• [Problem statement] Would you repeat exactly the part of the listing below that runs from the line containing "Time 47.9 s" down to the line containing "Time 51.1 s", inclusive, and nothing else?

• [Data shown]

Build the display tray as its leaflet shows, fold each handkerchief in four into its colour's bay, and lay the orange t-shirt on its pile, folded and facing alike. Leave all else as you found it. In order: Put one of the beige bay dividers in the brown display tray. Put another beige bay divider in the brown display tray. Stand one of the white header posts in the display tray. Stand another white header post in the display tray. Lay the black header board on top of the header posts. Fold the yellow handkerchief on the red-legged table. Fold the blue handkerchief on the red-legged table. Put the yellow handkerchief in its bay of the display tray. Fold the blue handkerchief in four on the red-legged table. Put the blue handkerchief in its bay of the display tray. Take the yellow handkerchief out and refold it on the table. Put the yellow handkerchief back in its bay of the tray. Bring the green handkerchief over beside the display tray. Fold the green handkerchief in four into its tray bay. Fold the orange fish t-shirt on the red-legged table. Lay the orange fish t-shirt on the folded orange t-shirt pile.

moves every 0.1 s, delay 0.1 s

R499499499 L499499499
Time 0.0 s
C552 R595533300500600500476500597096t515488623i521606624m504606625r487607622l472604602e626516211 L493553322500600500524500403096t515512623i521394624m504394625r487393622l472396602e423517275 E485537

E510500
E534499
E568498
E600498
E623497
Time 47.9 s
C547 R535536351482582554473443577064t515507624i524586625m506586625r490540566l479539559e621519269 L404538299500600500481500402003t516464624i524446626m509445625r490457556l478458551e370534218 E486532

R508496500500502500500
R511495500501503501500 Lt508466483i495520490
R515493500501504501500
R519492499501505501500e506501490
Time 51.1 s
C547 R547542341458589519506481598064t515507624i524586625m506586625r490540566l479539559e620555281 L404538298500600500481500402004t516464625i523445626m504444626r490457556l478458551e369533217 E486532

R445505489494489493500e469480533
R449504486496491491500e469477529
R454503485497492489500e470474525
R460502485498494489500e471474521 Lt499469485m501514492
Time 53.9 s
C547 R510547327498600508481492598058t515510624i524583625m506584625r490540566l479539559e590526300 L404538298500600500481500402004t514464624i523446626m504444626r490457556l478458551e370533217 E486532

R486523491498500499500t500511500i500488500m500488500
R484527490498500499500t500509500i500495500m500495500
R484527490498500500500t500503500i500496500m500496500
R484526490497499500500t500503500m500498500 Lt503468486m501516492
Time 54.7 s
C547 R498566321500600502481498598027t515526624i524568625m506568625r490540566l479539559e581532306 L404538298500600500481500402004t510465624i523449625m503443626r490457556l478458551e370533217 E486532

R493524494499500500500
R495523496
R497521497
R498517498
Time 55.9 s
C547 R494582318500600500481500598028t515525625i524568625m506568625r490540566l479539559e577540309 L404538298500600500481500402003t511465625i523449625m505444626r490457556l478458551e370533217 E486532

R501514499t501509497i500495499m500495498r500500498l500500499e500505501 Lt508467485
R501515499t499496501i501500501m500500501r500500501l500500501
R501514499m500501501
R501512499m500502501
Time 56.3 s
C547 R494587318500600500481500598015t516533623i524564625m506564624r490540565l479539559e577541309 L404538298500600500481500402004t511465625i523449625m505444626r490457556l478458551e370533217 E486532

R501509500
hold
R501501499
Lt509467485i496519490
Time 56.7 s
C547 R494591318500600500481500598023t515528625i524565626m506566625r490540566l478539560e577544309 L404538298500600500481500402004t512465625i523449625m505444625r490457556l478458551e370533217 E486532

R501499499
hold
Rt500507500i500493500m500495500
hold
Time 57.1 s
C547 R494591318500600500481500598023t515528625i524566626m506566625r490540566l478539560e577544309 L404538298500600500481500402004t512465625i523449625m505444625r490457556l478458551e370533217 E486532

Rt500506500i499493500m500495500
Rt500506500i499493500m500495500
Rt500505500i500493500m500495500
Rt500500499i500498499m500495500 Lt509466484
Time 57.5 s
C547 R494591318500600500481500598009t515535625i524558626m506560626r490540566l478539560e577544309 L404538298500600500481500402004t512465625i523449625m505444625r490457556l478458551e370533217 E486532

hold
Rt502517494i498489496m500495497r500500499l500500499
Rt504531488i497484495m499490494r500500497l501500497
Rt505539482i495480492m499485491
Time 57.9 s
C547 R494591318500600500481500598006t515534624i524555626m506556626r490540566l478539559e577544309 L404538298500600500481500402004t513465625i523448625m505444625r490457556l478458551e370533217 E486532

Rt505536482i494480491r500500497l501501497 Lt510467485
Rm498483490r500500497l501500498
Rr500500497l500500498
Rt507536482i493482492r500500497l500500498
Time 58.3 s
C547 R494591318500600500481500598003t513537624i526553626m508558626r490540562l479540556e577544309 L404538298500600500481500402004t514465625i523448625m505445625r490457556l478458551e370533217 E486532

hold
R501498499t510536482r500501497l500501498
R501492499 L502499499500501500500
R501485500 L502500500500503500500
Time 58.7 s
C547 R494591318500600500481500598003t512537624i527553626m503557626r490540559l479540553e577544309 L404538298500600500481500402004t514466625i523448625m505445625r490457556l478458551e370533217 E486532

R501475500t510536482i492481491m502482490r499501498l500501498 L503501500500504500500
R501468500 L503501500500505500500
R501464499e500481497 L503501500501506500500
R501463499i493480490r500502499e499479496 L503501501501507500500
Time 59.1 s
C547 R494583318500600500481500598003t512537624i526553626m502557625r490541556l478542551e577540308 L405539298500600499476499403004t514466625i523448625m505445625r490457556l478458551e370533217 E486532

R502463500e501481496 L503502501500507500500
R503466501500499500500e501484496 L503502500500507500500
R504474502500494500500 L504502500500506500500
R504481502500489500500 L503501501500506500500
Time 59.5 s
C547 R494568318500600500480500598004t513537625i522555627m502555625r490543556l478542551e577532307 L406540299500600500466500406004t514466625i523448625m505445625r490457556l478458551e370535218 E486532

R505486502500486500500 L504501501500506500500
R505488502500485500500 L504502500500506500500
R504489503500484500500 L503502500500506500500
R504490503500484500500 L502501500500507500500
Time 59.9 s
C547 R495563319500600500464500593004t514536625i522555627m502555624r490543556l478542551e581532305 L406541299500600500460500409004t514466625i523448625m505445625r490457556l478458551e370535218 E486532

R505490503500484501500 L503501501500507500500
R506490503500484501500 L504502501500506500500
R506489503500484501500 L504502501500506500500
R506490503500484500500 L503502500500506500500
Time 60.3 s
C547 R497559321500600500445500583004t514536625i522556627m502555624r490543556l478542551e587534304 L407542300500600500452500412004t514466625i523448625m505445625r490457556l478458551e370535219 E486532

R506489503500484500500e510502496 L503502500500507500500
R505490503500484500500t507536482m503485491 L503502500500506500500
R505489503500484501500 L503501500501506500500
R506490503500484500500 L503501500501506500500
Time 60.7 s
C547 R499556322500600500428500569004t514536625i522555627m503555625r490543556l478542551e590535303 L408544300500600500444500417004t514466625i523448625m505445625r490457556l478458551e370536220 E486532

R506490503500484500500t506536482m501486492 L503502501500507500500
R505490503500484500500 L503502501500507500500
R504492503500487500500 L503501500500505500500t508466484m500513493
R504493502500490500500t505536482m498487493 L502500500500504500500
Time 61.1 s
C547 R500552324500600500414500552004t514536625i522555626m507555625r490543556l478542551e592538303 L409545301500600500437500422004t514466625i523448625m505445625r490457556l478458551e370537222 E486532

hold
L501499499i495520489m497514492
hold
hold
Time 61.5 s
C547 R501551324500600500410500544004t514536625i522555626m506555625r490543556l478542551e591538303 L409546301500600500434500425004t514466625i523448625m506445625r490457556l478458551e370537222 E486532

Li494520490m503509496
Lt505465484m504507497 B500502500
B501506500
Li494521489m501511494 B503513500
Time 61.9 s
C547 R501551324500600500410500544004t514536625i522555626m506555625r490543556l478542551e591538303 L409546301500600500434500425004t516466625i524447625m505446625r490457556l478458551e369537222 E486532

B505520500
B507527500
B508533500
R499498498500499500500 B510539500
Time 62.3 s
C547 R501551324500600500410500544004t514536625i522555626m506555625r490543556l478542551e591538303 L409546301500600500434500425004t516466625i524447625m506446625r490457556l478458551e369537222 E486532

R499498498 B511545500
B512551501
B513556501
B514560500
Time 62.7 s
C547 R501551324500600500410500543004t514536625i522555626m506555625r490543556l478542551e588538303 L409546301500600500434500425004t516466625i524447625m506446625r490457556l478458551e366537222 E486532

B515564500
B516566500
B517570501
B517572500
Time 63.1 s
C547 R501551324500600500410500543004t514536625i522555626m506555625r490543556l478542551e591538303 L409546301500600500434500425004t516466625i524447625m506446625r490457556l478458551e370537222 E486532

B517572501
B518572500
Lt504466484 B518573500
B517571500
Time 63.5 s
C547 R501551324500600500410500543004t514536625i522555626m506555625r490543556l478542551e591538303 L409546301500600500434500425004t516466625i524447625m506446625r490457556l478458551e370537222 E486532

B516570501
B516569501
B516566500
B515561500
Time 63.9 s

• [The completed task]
Time 47.9 s
C547 R535536351482582554473443577064t515507624i524586625m506586625r490540566l479539559e621519269 L404538299500600500481500402003t516464624i524446626m509445625r490457556l478458551e370534218 E486532

R508496500500502500500
R511495500501503501500 Lt508466483i495520490
R515493500501504501500
R519492499501505501500e506501490
Time 51.1 s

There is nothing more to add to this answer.